Part of the healthy costume for 79 percent of the children's fruit drinks was saying something like "natural flavors," "naturally flavored," or "all natural" on the package. We were surprised to find that 40 percent of children's fruit drinks contain artificial sweeteners; this included all of the types of Sunny D, all Kool-Aid Singles and some types of Hawaiian Punch. Capri Sun Roarin' Waters was most surprising because on the box it clearly states "no artificial colors or flavors," but the ingredients list sucralose (Splenda). Apparently, the FDA does not think sweetness is a flavor.
Companies are getting to your children when you don't expect it. Parents know that when we allow our children to watch television they are going to see commercials. But what parents don't know is how beverage companies are reaching our children through other methods. Our study found that many companies have shifted from traditional media such as television to newer forms that engage youth (often when parents are not around) through interactive websites, Facebook, Twitter, smartphone apps, online reward programs for purchasing sugary drinks and sponsorship of community events.
Companies market heavily-caffeinated drinks to teens and then hide how much caffeine is there.

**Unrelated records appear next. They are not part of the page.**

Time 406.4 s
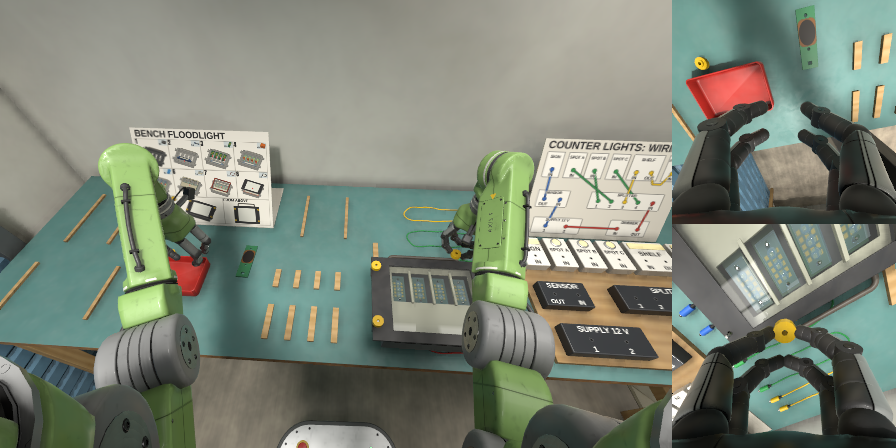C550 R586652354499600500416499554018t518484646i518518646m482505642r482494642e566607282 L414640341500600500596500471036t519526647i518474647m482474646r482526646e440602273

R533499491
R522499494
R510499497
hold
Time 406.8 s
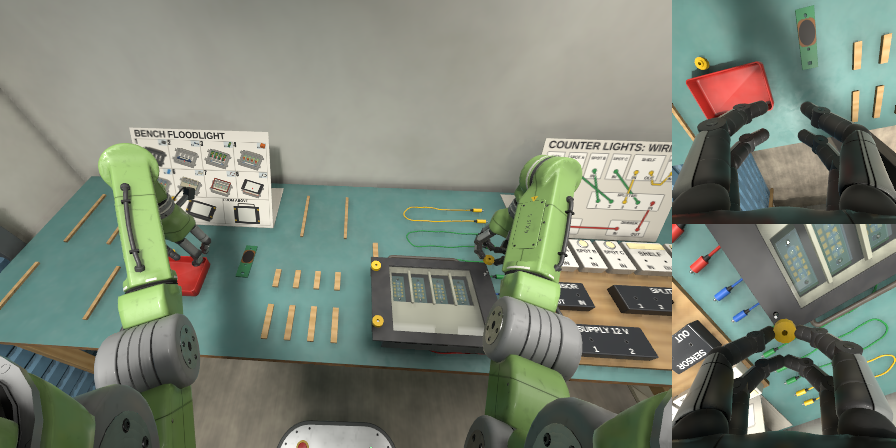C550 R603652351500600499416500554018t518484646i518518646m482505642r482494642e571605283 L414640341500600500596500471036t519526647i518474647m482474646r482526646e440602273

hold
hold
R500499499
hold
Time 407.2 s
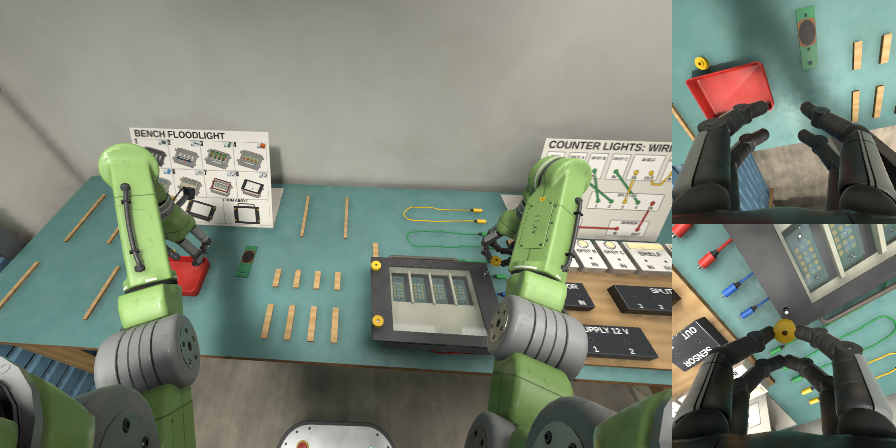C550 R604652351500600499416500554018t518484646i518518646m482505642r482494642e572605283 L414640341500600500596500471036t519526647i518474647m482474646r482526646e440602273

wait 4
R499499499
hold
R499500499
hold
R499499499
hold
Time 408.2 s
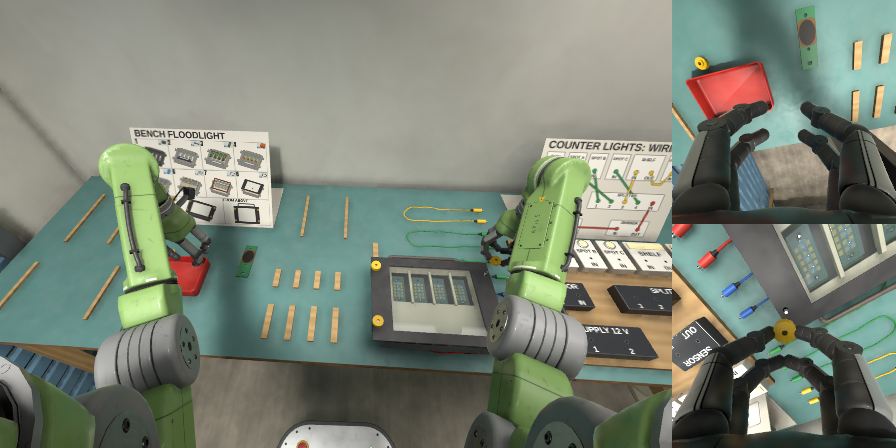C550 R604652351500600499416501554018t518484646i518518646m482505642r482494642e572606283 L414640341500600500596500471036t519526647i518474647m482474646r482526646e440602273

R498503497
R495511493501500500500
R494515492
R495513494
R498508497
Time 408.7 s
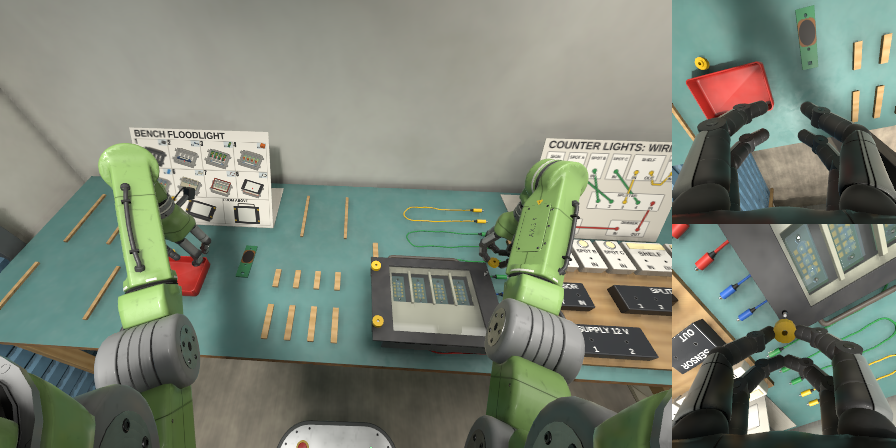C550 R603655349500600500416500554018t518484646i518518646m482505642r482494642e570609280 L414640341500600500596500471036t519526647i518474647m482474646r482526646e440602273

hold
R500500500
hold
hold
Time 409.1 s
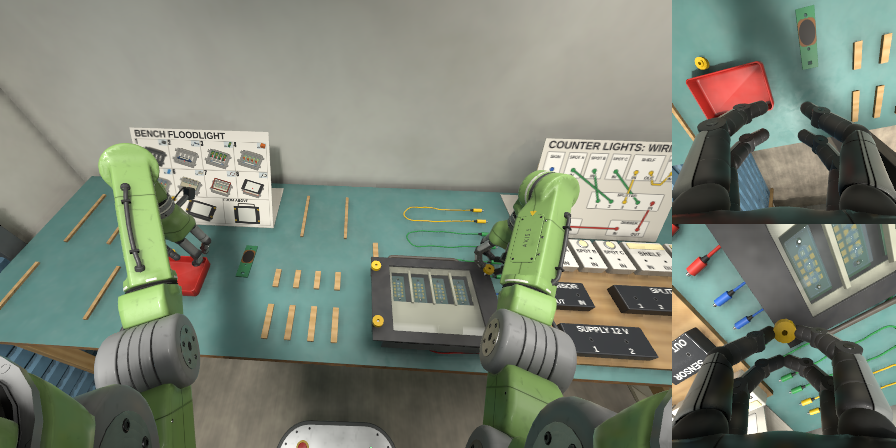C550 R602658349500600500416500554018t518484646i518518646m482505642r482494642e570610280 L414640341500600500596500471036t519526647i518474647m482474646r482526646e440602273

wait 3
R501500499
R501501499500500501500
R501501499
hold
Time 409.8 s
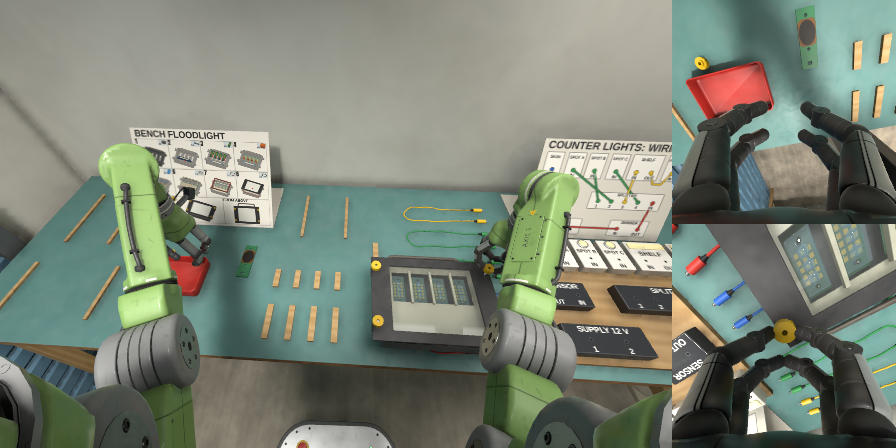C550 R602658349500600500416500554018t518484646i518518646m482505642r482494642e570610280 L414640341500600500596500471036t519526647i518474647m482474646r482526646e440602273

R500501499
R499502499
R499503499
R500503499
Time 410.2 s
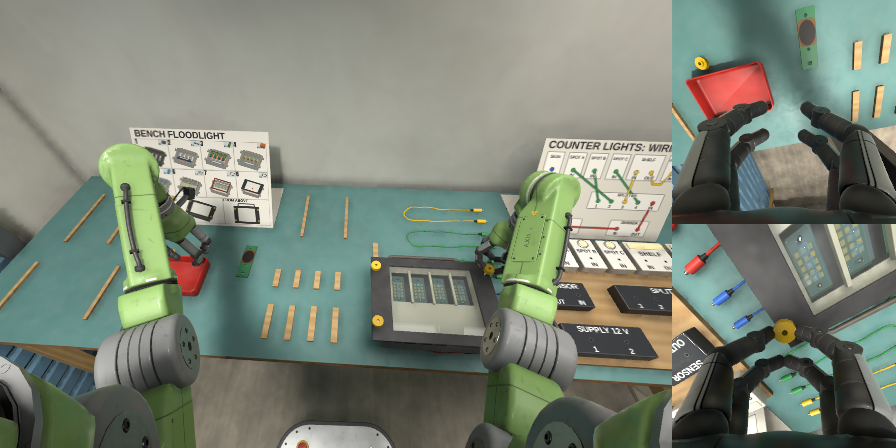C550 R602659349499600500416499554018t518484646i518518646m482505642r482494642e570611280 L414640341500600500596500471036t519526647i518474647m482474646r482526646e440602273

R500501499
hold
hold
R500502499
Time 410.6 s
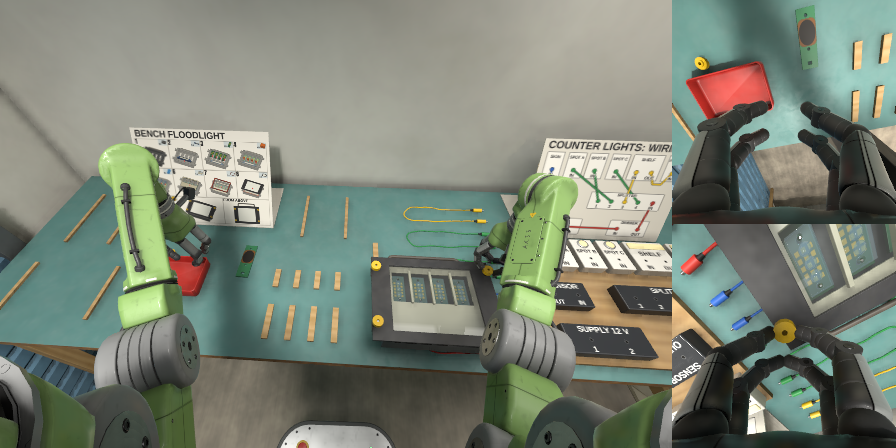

As parents we are concerned about the amount of caffeine in beverages that our children drink. In fact, the American Academy of Pediatrics makes it clear that heavily-caffeinated energy drinks (e.g., Red Bull, Rockstar, Venom, Monster and Amp) have no place in the diet of a child or adolescent. Yet, caffeine content is often not listed on the can or bottle because it is not required to be there. We looked for caffeine amounts on the cans and bottles, went to company websites and called customer service, and were still unable to get the caffeine content for half of the energy drinks.
What can parents do?
1. As parents, we can make a difference in the diets of our children. Once your child is over two years old, we recommend serving only water, low-fat or non-fat plain milk, and small (i.e., 4-6 ounces) of 100 percent juice maximum each day. When your child is 7-years-old or older, juice can go up to 8-12 ounces per day.
2. If you want something fizzy, try mixing a small amount of juice with some seltzer water for a homemade fruit drink.
3. Ignore the front of the package. Read the nutrition labels and ingredients labels carefully and check for sugar, artificial sweeteners and artificial flavors. Remember, four grams of sugar equals one teaspoon. Most children should not consume more than 15 grams of added sugar per day -- that's between 3 and 4 teaspoons. But just one 8-ounce fruit drink usually has over six teaspoons of added sugar.
What can the beverage industry do?
1. The beverage industry needs to help parents not undermine their efforts to limit added sugar. If the beverages are marketed to children or teens, they should be water, milk or 100 percent juice, and contain no added sugar, artificial colors, flavors, sweeteners or caffeine.
2. If any of these ingredients are added to the product, it should be disclosed clearly and consistently on the front of the package. Nutrition-related claims that are potentially misleading to consumers should be removed.
3. Parents are concerned about caffeine. The industry must stop targeting teens with marketing for sugary drinks and caffeinated products, and the amount of caffeine in every product should be disclosed on the packaging and online.